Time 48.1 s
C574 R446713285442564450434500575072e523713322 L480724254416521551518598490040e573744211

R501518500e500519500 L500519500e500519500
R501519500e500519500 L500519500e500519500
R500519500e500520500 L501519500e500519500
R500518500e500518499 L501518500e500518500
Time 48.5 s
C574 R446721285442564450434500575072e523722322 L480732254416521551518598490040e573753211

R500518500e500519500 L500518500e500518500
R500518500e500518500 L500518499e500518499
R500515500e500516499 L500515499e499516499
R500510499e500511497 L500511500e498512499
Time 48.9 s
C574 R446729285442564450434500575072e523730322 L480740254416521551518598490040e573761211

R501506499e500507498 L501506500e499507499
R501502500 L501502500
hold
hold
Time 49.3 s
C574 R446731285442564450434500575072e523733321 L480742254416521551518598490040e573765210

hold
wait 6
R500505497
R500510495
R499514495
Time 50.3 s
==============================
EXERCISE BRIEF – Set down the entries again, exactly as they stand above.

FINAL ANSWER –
Time 48.1 s
C574 R446713285442564450434500575072e523713322 L480724254416521551518598490040e573744211

R501518500e500519500 L500519500e500519500
R501519500e500519500 L500519500e500519500
R500519500e500520500 L501519500e500519500
R500518500e500518499 L501518500e500518500
Time 48.5 s
C574 R446721285442564450434500575072e523722322 L480732254416521551518598490040e573753211

R500518500e500519500 L500518500e500518500
R500518500e500518500 L500518499e500518499
R500515500e500516499 L500515499e499516499
R500510499e500511497 L500511500e498512499
Time 48.9 s
C574 R446729285442564450434500575072e523730322 L480740254416521551518598490040e573761211

R501506499e500507498 L501506500e499507499
R501502500 L501502500
hold
hold
Time 49.3 s
C574 R446731285442564450434500575072e523733321 L480742254416521551518598490040e573765210

hold
wait 6
R500505497
R500510495
R499514495
Time 50.3 s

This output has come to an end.